The first thing we need to do is upload the data files to the Hadoop file system. Consider the first file is already there if you followed the previous article.

$ hadoop fs -mkdir /ml-100k
$ hadoop fs -copyFromLocal u.data /ml-100k/u.data
$ hadoop fs -copyFromLocal u.item /ml-100k/u.item
$ hadoop fs -ls /ml-100k

The next thing we need to do is to write our first Pig Latin script. While this article does not present to teach you how to write scripts but how to use and run them, let’s see a brief introduction to the scripting language commands. If you are familiar with any programming language or SQL, you will not find any difficulty understanding them. For more information, we can use the official documentation.


We will understand them a bit more with an example.

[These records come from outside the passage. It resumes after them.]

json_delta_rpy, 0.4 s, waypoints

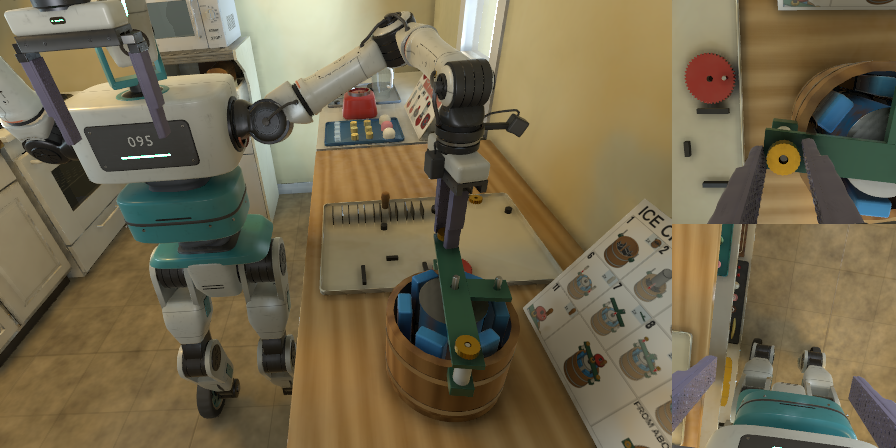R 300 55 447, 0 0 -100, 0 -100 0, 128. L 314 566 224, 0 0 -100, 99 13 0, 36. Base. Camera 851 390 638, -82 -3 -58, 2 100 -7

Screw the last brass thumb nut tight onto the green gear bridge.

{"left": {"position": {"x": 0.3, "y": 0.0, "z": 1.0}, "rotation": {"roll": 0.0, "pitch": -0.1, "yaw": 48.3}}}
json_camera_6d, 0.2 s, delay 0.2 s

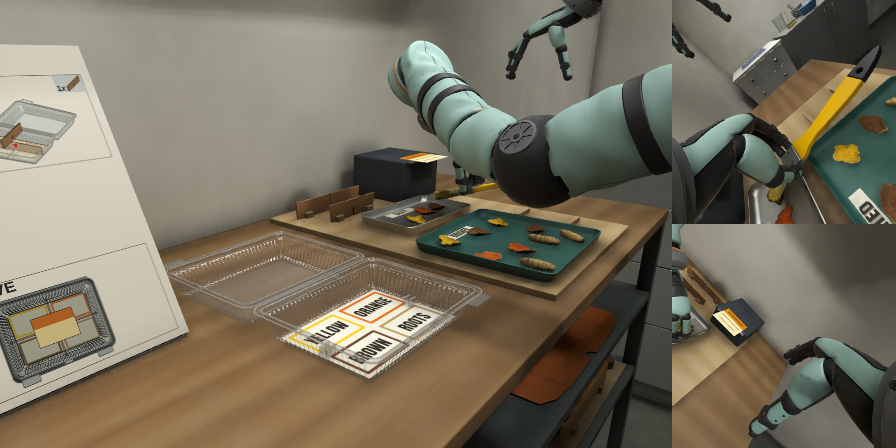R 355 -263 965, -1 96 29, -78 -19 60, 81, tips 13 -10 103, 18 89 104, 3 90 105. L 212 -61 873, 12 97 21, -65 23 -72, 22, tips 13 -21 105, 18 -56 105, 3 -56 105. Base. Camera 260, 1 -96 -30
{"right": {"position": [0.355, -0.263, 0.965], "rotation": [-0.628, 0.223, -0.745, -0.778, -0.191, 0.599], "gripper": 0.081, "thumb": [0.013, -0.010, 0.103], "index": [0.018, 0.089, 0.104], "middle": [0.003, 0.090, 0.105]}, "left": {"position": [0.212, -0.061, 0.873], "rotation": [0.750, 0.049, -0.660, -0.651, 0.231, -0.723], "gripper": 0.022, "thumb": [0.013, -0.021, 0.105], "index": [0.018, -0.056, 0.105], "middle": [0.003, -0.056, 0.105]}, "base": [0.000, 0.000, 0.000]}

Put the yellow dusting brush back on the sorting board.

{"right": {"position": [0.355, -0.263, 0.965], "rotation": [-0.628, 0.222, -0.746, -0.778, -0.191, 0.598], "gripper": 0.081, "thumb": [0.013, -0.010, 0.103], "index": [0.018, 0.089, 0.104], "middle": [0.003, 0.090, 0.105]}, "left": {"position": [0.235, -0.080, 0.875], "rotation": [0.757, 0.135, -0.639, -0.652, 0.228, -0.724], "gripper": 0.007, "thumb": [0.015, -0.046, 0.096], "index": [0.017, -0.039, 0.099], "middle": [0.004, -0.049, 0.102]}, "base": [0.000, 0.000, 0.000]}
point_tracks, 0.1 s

Now, let’s built something. Based on the data we have, we can try to respond to the question “What is the most-voted one-star movie?”. To answer this we can build the next script:

// We load from a file the data
// It is worth mentioning that a relative path will work too
// For example, LOAD '/ml-100k/u.data'
ratings = LOAD 'hdfs://localhost:9000/ml-100k/u.data'
    AS (userID:int, movieID:int, rating:int, ratingTime:int);

// We load from a file the data
metadata = LOAD 'hdfs://localhost:9000/ml-100k/u.item' USING PigStorage('|')
	AS (movieID:int, movieTitle:chararray, releaseDate:chararray, videoRealese:chararray, imdblink:chararray);

// For each loaded row we store the id and title association
nameLookup = FOREACH metadata GENERATE movieID, movieTitle;

// We group the loaded ratings by movie
groupedRatings = GROUP ratings BY movieID;

// We calculate the rating average and ratings per movie
averageRatings = FOREACH groupedRatings GENERATE group AS movieID,
    AVG(ratings.rating) AS avgRating, COUNT(ratings.rating) AS numRatings;

// We are just interested in the worst movies
badMovies = FILTER averageRatings BY avgRating < 2.0;

// Once we have the worst movies, we resolved their names previously captured
namedBadMovies = JOIN badMovies BY movieID, nameLookup BY movieID;

// We generate the response rows
finalResults = FOREACH namedBadMovies GENERATE nameLookup::movieTitle AS movieName,
    badMovies::avgRating AS avgRating, badMovies::numRatings AS numRatings;

// We sort the response rows
finalResultsSorted = ORDER finalResults by numRatings DESC;

// We print the response
DUMP finalResultsSorted;

The only thing remaining is to check our results and if our script does its job properly. For this, we just need to execute it and see what happens.

Hadoop history server

Before we can execute our script, we need to start the Hadoop history server that offers REST APIs allowing users to get the status of finished applications.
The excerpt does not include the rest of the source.